L’ho visto allontanarsi strusciando il piede e svoltare l’angolo. Ho strofinato le mie ZZZampette, scosso le ali e fatto qualche passo su quel terreno che adesso sembrava una frittella scivolosa, vernice marrone, spatolata su un marciapiede poroso.
Sono rimasta lì, per qualche secondo, scossa. Poi, un ronZZZio familiare mi ha risvegliato: un maschio agile e scattante è sfrecciato esibendosi in un Tonneau perfetto, seguito da una virata a coltello portata a poca distanza dal muro; infine, con una virata di Immelmann, si è portato sopra di me, picchiando e spanciando prima di atterrare. Erano dieci giorni che non lo vedevo e l’ultima volta mi aveva sorpreso in volo, agganciandomi con forZZZa tra le ali e spingendoci a terra in una spirale amorosa di pochi secondi. Poi era fuggito, senZZZa nemmeno un ronZZZio.

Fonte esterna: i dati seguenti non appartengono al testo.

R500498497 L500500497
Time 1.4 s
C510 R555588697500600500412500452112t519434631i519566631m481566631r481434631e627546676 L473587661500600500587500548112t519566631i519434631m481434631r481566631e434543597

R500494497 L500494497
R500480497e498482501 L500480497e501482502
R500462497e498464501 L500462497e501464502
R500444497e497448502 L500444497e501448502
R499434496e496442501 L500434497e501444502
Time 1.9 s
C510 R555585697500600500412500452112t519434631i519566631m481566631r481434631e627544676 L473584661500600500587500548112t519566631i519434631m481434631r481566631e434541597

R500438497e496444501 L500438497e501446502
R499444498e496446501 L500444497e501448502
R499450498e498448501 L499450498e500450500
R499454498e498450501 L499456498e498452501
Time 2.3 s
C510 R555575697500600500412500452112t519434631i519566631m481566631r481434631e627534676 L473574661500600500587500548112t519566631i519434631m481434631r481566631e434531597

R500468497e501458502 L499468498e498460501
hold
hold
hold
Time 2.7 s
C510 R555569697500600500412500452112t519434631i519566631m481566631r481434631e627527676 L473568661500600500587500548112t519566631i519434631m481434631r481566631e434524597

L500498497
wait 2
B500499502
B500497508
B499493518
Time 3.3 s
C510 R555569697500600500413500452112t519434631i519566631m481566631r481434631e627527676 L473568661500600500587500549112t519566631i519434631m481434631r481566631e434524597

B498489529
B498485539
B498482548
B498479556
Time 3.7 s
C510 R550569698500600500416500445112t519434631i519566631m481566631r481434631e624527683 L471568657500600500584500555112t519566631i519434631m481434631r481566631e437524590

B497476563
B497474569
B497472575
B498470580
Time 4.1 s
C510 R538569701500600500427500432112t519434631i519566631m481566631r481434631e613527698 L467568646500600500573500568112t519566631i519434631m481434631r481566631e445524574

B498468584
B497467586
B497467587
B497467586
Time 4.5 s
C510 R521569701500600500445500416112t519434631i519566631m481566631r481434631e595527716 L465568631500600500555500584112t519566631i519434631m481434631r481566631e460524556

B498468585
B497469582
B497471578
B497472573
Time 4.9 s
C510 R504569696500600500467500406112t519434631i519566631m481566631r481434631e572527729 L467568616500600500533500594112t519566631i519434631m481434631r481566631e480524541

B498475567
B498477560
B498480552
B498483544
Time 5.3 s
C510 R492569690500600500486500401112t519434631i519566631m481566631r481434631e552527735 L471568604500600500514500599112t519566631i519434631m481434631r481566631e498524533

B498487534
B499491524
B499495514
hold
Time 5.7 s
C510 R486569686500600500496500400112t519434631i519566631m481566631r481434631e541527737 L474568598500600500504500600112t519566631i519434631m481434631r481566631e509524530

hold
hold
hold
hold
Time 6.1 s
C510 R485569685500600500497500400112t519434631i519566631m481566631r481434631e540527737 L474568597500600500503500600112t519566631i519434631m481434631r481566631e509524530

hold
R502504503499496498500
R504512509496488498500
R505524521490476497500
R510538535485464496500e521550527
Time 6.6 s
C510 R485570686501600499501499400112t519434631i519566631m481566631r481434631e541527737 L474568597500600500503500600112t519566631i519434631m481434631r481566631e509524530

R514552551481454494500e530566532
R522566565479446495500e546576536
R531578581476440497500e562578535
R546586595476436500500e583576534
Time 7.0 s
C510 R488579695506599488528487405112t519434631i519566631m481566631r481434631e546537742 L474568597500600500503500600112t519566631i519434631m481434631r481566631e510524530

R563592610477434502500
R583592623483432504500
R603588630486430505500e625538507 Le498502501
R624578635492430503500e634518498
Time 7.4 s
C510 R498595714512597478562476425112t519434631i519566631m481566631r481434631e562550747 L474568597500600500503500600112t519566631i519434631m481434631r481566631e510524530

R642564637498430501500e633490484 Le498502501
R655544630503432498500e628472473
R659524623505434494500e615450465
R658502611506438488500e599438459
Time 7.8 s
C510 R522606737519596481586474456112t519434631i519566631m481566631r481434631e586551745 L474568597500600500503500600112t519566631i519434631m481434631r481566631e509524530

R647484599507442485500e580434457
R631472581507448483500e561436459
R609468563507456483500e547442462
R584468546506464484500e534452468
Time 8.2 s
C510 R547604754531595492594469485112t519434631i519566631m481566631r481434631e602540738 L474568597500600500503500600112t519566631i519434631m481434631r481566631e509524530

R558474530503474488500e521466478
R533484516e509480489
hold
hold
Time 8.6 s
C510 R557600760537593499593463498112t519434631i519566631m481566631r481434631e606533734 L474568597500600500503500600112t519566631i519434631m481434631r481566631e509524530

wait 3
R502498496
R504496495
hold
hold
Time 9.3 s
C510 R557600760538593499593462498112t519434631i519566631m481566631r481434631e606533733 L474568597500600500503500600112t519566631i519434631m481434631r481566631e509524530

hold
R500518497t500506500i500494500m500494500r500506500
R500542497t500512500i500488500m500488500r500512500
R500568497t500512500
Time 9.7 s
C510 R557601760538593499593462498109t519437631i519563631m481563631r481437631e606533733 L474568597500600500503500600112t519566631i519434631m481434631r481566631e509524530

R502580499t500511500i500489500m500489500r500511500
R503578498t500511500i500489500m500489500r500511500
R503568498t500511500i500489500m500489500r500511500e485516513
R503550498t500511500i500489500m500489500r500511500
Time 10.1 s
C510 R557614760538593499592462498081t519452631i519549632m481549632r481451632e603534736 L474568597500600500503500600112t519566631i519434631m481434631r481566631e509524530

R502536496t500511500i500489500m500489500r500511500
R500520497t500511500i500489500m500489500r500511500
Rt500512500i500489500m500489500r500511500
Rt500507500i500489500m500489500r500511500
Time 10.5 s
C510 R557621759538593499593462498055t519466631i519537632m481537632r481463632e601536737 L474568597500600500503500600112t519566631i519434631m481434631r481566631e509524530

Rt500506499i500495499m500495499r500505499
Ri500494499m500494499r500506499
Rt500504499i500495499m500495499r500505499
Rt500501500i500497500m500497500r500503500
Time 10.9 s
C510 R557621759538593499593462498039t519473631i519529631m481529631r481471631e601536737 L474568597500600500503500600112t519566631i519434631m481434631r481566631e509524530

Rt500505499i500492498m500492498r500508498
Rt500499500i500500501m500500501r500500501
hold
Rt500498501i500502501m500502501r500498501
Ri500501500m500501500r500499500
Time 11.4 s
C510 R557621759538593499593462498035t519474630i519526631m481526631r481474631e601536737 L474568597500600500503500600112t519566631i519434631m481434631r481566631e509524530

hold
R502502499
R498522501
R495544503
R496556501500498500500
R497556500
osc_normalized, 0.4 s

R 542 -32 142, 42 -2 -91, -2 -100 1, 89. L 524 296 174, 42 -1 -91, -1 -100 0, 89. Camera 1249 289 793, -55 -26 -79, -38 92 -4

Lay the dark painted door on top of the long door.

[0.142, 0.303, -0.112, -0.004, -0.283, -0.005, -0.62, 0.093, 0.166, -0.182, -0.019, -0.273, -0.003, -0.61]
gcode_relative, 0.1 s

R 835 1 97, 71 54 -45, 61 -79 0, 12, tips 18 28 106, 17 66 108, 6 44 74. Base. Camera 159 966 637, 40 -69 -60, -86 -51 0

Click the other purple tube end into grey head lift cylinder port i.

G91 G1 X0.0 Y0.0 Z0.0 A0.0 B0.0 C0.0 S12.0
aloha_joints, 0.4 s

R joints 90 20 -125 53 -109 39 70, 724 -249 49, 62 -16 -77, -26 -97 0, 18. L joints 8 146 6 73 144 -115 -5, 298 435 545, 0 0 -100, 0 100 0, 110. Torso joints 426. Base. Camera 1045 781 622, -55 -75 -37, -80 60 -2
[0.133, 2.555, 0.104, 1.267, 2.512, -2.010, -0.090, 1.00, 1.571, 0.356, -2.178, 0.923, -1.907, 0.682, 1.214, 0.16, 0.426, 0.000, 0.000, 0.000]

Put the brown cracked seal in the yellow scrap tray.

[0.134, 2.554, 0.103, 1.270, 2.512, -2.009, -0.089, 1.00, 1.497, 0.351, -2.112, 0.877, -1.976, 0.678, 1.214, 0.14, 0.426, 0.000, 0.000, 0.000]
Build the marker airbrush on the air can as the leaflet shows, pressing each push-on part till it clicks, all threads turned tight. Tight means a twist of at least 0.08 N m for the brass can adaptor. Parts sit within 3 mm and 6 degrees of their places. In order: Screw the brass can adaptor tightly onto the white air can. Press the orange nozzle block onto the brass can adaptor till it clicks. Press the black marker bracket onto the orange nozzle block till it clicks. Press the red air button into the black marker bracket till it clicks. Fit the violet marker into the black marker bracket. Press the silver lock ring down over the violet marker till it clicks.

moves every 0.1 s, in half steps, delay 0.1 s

Anche questa volta non mi ha detto niente, si è buttato a capo chino nella polpa marrone, senZZZa nemmeno vedermi. Io ho abbassato la testa e ho continuato ad aspirare quel poco che rimaneva della poZZZa, fingendo indifferenZZZa. Quando mi sono voltata, lui non c’era più, anche questa volta, era andato via senZZZa un ronZZZio… lasciandomi sola, con il ventre gonfio che iniZZZiava a tirare.
Ho pensato che in fondo non fosse importante la sua presenZZZa e che fosse comunque una bella giornata.
Ho fatto qualche passo, ho sentito una forte nausea e un rigurgito è schiZZZato attraverso il mio labello, depositandosi in una nuova poZZZa fumante. Ho visto la crema liquefarsi un po’, ci ho spinto dentro la mia ZZZampetta percependo il sapore corposo della carne di manzo. Stavo per bere, ma il mio addome gonfio si è contratto, fermandomi. Ho pensato fosse giunto il momento, sono sprofondata con il corpo nella poZZZa e ho atteso che uscissero centinaia di palline bianche. Erano tante, più di quattrocento e spiccavano lucide su quella crema gustosa. Le ho ricoperte solo un po’ così che non si raffreddassero. Ho bevuto un ultimo sorso e, con un sentore di carne affumicata e l’addome spianato, sono volata via con una cabrata stretta pensando che fosse veramente una bella giornata.